Sarasota sits on the shoulder of the Florida Platform, a massive shelf of carbonate rock formed millions of years ago when much of the present-day southeastern U.S. was submerged beneath a warm, shallow sea. This platform is composed primarily of limestone, a calcium carbonate-rich rock built from fossilized coral reefs, marine shells, and ooid sands. Over eons, this bedrock sculpted a landscape so low, flat, and porous that it is perfectly suited for estuaries, mangrove forests, and tidal lagoons.
I awoke in the morning in my Hondaminium. My trusty Honda Accord has become equal parts steed and shelter on this long, meandering road trip across the USA. The dawn sky was a watercolor of soft pinks and purples. A steaming McDonald’s coffee sat in my cupholder, filling the cabin with that familiar, caffeinated comfort.
By sunrise, I was at Ken Thompson Park, sliding my red kayak into the still, early-morning water. Sarasota’s skyline shimmered in the distance, bouncing like silver light across the surface of Sarasota Bay.
I skooched my kayak into the water over a substrate of ooid sands. Those tiny, perfectly rounded grains of sand are a testament to Sarasota’s ancient marine past.
Ooids form in warm, shallow, wave-agitated waters where calcium carbonate precipitates out of solution and coats small particles of shell fragments or mineral grains. Layer by layer, these coatings build into concentric spheres, often no larger than a pinhead. In the Sarasota region, these conditions existed during periods when sea levels were higher and much of Florida was submerged beneath a tropical carbonate platform. Over millions of years, vast deposits of these ooids were compacted and cemented into limestone, now forming part of the bedrock beneath the region. Today, their legacy is seen not just in the geology below, but in the dazzling white of nearby beaches where ooid-rich sands sparkle underfoot.
With each pull of my paddle, I slipped farther from the urban edge and deeper into the liquid folds of Florida’s west coast.
A mile in, the world shifted.
I tucked into the lush arteries of Ted Spurling Park, entering the narrow mangrove tunnels that have become the stuff of paddling legend. These trails aren’t marked by signs but by instinct, by the way the mangroves arch overhead like cathedral ceilings, their prop roots stabbing downward into the black mud.
Mangroves thrive here because Sarasota offers them everything they need: a stable subtropical climate, the gentle mix of fresh and salt water from rivers and bay, and, perhaps most importantly, the thick silts and organic muck that build up atop the porous limestone, giving their roots something to cling to.

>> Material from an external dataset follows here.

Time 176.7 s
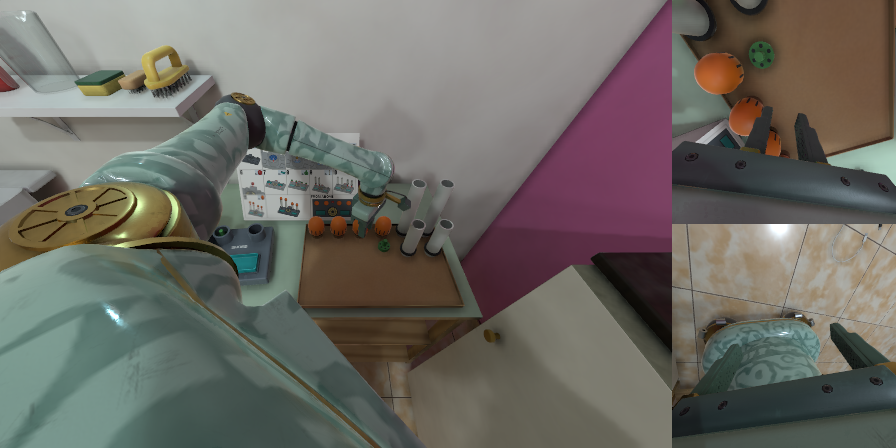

In these channels, three species of mangroves often co-exist: red (Rhizophora mangle), with their iconic stilt roots; black (Avicennia germinans), with pneumatophores that poke up like snorkels from the soil; and white (Laguncularia racemosa), who play third fiddle in this brackish band.
Inside the mangrove tunnels, it was just me and the water. The only sounds were the rhythmic dip of my paddle, the distant cry of an egret, the splash of some unseen fish or reptile, and the tiny scratchy scurries of mangrove tree crabs (Aratus pisonii) fleeing upward into safety when they saw me coming. These little sentries hang on the branches like watchful ornaments, their compound eyes always tracking every movement, wary of their many predators.

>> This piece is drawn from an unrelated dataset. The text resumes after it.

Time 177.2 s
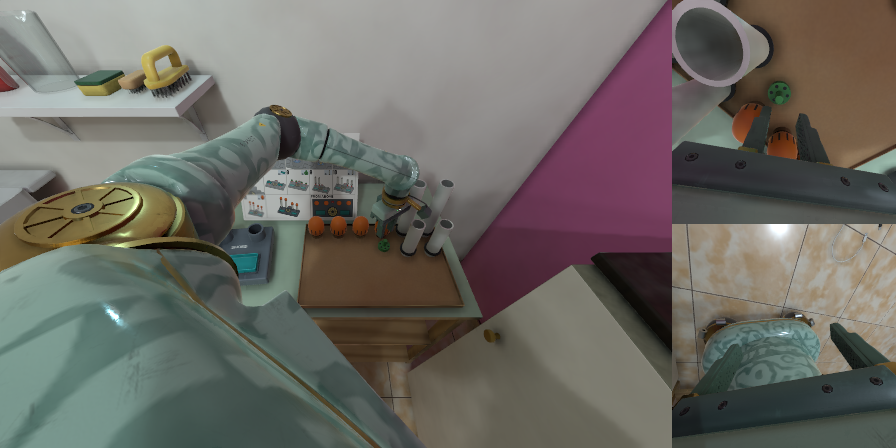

Time dissolved. It always does when I’m in my kayak.
But tides, they don’t wait for lost poets in kayaks.
The gravitational pull of the moon and sun began to reverse the current, turning my lazy downstream drift into a saltwater slog. What had been serenity became effort. My kayak bumped roots and squeezed through narrowing channels. The ebb tide had turned the gentle mangrove cathedral into an upstream battle.

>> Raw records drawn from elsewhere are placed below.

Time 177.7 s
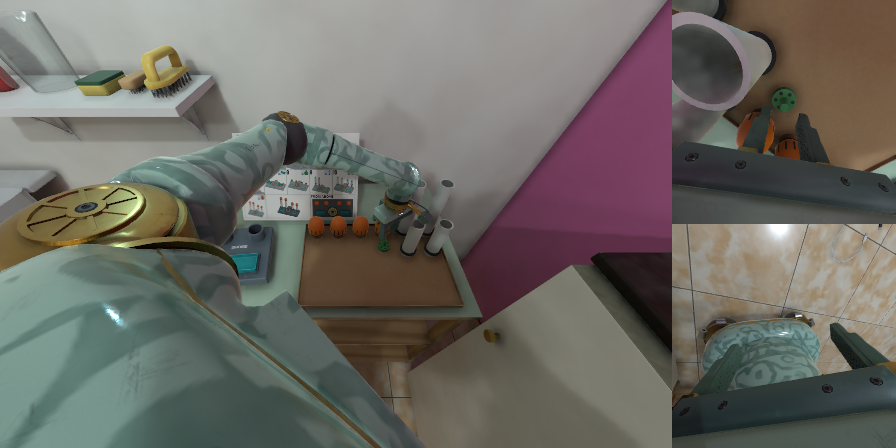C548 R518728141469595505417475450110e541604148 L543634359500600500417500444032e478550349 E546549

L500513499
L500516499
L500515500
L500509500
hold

And I loved every second of it.
A mile and a half later, muscles burning and salt crusted into my eyebrows, I emerged back into open water. The bay blushed gold as the sun slid toward the horizon. My Hondaminium was waiting, right where I left it.
I dried off, racked my kayak onto my silver steed, slid into the driver’s seat, and began converting the car back into a makeshift bedroom. A blanket here, a pillow there. A traveler’s ritual.
Another story logged. Another estuary explored. Another day where geology, ecology, and human curiosity all braided together into a journey that felt ancient and alive.
This is what it means to wander not just on the highways but within the hidden veins of the natural world.
Come along for the ride.
with…
Clyde Outsideeeee!
References:
https://en.wikipedia.org/wiki/Florida_Platform
https://floridadep.gov/water/mining-mitigation/content/limestone-shell-dolomite#:~:text=Limestone%2C%20shell%20and%20dolomite%20are,of%20shells%20from%20sea%20creatures
https://www.epa.gov/nep/state-bay-report-sarasota-bay-estuary-program
https://floridadep.gov/rcp/rcp/content/floridas-mangroves#:~:text=Florida’s%20mangroves%20are%20tropical%20species,maintain%20water%20quality%20and%20clarity.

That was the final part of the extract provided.